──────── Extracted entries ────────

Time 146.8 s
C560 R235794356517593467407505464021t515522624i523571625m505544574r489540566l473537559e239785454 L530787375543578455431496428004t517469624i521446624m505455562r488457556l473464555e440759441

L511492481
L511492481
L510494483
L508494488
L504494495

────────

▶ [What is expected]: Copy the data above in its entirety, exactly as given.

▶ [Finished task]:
Time 146.8 s
C560 R235794356517593467407505464021t515522624i523571625m505544574r489540566l473537559e239785454 L530787375543578455431496428004t517469624i521446624m505455562r488457556l473464555e440759441

L511492481
L511492481
L510494483
L508494488
L504494495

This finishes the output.